Journal of Healthcare Engineering

Research Article

[Retracted] Aided Evaluation of Motion Action Based on Attitude Recognition

Table 2

Feature extractor based on convolution neural network design.


Name	Description

LeNet [18]	Proposed by LeCun in 1998, it is the first CNN. It has a seven-level convolution network dedicated to classifying numbers and has the ability to classify numbers without being affected by minor distortion, rotation, and changes in position and scale.

AlexNet	Proposed by Krizhevesky et al., by deepening CNN and applying many parameter optimization strategies to enhance CNN’s learning ability, it is considered as the first deep CNN architecture, showing the pioneering achievements of image classification and recognition tasks.

ZefNet	It is recognized as the winner of ILSVRC (CNN competition) in 2013. It uses deconvolution to visually analyze CNN’s intermediate feature map, finds a way to improve the model by analyzing feature behavior, and fine-tunes AlexNet to improve its performance. It manages to achieve a Top-5 error rate of only 14.8%. This achievement of ZefNet is achieved by adjusting AlexNet’s super parameters and keeping the same structure. In order to further improve the effectiveness and accuracy of ZefNet, more deep learning elements have been added.

GoogleNet	GoogleNet, which won the 2014-ILSVRC competition, introduced a new concept of inception blocks into CNN, integrating multiscale convolution transformations through split, transform, and merge ideas. This block encapsulates filters of different sizes (1 × 1, 3 × 3, and 5 × 5) to capture spatial information of different scales (fine-grained and coarse-grained). In addition to improving learning ability, GoogleNet focuses on improving the efficiency of CNN parameters.

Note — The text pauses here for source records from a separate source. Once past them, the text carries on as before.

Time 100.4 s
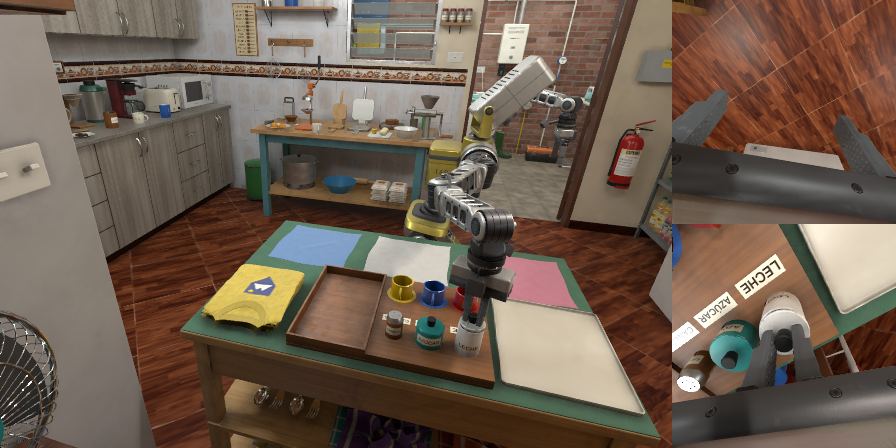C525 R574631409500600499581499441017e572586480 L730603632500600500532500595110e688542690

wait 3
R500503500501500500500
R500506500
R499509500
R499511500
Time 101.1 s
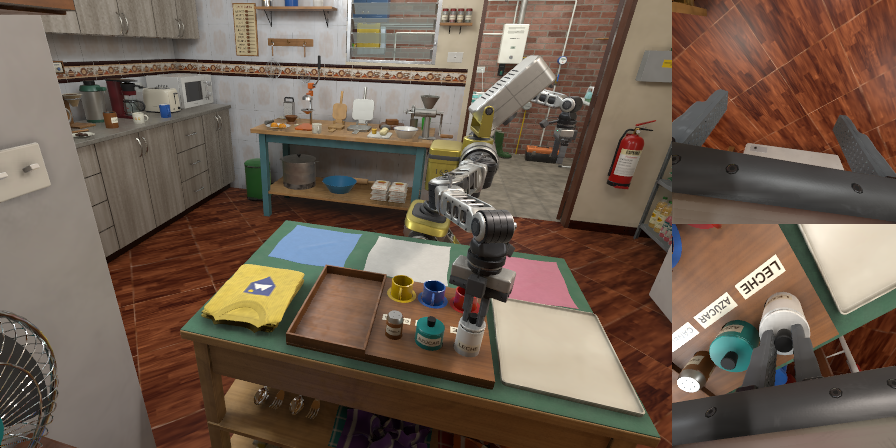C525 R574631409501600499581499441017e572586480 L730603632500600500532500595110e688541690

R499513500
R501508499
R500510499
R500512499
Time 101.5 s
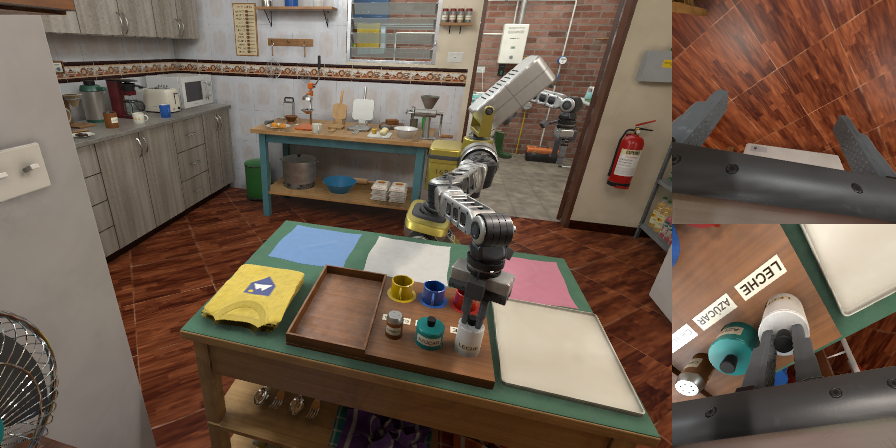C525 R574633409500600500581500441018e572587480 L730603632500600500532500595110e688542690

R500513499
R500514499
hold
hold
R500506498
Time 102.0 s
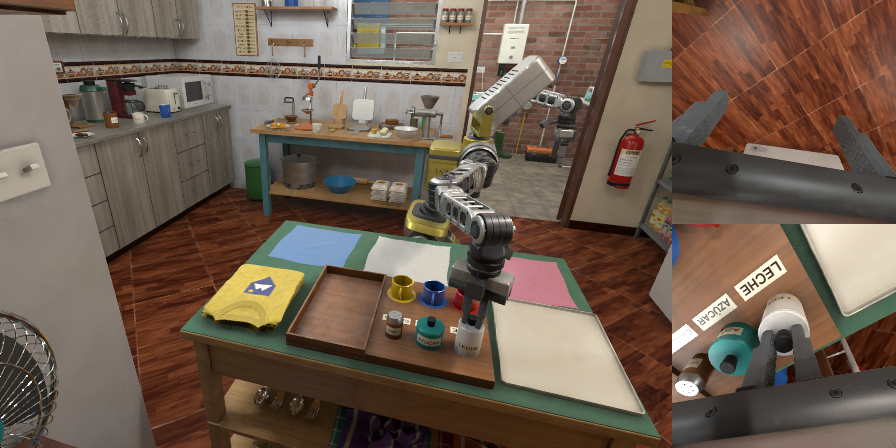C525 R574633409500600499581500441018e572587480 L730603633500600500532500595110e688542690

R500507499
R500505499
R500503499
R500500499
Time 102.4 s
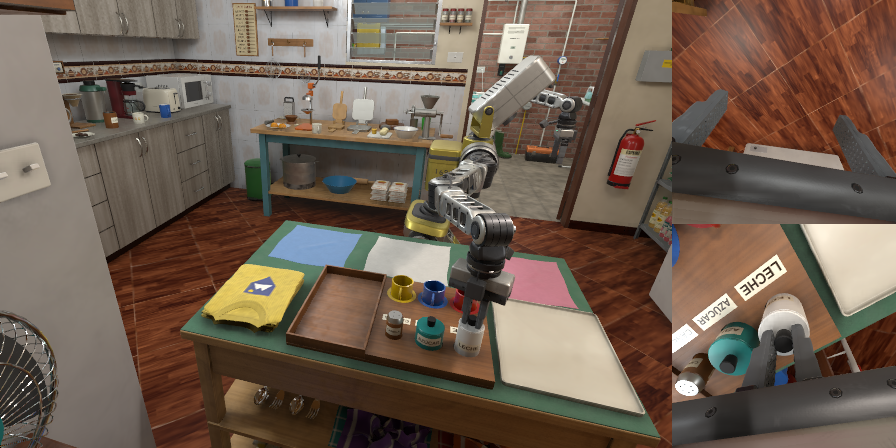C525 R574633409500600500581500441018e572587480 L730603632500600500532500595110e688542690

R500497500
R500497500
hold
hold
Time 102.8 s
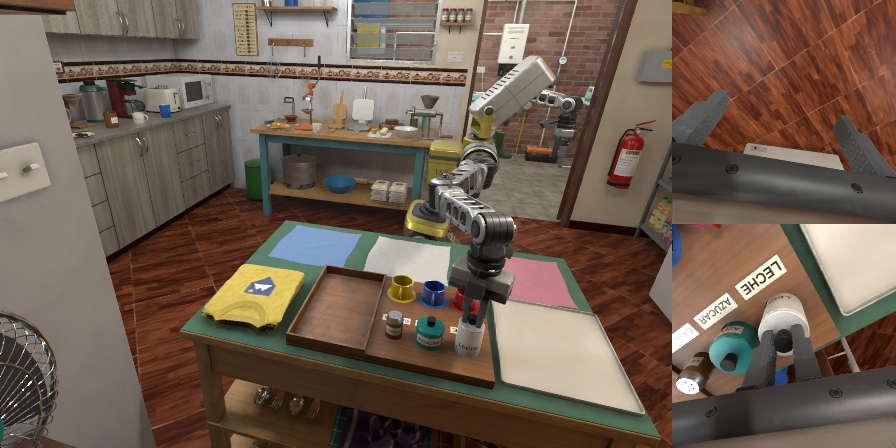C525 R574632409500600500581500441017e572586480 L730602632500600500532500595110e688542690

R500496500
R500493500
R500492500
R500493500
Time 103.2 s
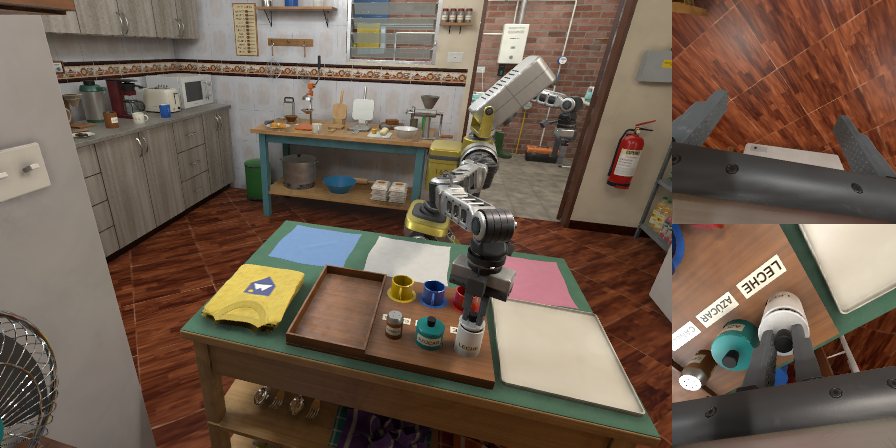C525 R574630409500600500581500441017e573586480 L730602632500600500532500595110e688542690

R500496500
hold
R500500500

VGG [19]	With the successful application of CNN in image recognition, Simonyan et al. put forward a simple and effective design principle of CNN architecture. Their architecture, called VGG, is a modular layered pattern. VGG has a depth of 19 layers to simulate the relationship between depth and network presentation ability. VGG replaces 11 × 11 and 5 × 5 filters with a stack of 3 × 3 convolution layers. Experiments show that placing 3 × 3 filters at the same time can achieve the effect of large-size filters.